If the new hierarchy is also multi-purpose, then all bets are off. It also does not forbid the creation of a new cross-certificate for a new hierarchy that is out of scope of the CCADB (e.g. document signing, VMC, IoT, QES, etc) that may include other EKUs than the ones listed.
Based on that interpretation, the best course of action would be to add language in the BRs in relation to the server TLS use case only. A high level description would be: "If the CA wants to cross sign a dedicated server TLS hierarchy with a legacy multi-purpose hierarchy, the cross-certificate must include an EKU extension with allowed values (`id-kp-serverAuth`) or (`id-kp-serverAuth` AND `id-kp-clientAuth`). No other combination is allowed". We could even extend this to "If the subject hierarchy does not intend to support server TLS, then the cross-certificate must include an EKU extension and the value `id-kp-serverAuth` MUST NOT be included".

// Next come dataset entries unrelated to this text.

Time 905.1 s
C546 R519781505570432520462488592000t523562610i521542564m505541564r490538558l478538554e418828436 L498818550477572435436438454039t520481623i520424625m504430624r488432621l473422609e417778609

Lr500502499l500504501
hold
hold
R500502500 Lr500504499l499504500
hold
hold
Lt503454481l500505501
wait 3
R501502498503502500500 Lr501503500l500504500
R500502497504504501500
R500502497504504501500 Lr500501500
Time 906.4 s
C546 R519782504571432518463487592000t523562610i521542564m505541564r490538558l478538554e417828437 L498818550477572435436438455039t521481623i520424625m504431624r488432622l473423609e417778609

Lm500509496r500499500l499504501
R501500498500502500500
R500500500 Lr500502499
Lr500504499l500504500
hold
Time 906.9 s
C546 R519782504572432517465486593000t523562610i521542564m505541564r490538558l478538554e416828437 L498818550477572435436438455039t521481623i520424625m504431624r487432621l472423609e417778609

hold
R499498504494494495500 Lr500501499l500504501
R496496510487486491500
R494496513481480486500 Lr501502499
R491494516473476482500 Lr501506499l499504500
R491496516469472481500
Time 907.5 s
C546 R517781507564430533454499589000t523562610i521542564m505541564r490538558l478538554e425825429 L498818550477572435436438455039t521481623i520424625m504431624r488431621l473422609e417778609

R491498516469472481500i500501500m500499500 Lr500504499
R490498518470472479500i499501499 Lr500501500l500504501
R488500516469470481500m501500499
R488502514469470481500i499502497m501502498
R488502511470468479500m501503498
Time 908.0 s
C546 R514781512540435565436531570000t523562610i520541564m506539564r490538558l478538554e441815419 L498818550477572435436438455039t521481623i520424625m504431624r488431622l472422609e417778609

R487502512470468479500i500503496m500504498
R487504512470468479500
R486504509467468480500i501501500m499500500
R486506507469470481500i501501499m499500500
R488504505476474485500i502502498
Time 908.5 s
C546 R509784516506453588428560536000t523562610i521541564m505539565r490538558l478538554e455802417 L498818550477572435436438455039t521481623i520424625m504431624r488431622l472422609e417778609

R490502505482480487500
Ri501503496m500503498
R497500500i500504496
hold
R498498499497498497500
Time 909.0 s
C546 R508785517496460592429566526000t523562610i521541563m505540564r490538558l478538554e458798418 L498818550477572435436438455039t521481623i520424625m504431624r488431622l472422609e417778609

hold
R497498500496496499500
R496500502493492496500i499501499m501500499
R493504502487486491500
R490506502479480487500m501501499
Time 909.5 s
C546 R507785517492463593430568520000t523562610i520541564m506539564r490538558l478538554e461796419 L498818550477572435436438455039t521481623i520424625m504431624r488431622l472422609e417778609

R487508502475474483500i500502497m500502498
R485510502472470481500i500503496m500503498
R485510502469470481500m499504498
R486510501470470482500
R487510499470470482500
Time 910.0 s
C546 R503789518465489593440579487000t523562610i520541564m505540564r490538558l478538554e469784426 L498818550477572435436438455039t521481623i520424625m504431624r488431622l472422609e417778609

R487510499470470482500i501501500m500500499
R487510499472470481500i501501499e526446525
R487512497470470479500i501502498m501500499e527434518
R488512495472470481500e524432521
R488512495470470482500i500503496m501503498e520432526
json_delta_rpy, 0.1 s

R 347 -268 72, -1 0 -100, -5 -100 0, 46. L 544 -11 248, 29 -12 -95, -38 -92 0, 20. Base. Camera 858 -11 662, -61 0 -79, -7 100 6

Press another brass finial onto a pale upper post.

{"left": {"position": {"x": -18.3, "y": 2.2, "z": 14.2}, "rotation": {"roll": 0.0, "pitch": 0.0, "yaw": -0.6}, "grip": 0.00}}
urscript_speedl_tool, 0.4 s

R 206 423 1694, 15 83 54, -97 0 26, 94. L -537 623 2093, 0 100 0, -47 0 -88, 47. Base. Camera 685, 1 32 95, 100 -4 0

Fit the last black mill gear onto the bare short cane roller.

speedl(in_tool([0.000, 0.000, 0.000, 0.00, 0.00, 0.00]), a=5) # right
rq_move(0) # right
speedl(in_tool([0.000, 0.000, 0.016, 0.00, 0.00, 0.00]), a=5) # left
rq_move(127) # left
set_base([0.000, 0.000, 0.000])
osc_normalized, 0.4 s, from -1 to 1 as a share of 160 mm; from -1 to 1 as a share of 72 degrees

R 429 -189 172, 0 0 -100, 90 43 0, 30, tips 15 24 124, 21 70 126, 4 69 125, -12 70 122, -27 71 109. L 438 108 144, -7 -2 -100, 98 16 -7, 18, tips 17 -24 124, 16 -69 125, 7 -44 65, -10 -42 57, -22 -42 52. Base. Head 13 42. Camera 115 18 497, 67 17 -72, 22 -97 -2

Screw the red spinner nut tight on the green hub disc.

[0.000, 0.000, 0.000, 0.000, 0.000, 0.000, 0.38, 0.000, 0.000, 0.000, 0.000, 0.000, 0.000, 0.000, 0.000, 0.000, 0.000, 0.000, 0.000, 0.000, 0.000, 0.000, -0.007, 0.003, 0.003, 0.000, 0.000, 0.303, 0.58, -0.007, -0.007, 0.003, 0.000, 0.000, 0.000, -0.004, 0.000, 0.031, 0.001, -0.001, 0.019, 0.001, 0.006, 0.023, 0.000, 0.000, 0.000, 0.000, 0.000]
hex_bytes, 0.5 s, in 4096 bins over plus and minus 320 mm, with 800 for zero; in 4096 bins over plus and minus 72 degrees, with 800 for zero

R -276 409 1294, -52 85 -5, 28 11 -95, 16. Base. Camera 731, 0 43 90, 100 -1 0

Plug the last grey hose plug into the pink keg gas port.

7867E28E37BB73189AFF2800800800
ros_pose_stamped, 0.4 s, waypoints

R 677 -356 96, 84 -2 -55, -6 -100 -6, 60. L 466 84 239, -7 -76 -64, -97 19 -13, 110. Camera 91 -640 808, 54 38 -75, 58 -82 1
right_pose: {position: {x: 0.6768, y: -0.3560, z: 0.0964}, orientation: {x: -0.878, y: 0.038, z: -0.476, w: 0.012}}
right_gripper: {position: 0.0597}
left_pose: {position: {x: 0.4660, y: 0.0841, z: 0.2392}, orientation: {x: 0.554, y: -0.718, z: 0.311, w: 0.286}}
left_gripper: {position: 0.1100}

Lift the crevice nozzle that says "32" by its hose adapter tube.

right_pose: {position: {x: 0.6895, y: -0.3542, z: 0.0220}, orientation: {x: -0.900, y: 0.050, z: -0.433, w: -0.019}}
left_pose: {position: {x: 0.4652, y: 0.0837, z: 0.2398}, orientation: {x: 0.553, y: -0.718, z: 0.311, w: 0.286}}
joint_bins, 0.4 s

That means if the CA wants to cross-sign something that IS NOT a "dedicated server TLS hierarchy", the BRs remain silent or at a minimum mandate that the `id-kp-serverAuth` EKU is not included in the cross-certificate. CCADB rules or other WG BRs might apply but the TLS BRs should not really mandate exactly what kind of EKUs should be included in a cross-certificate that is not intended for server TLS. It would make sense to mandate not to include the `id-kp-serverAuth` which is "controlled" by the SCWG.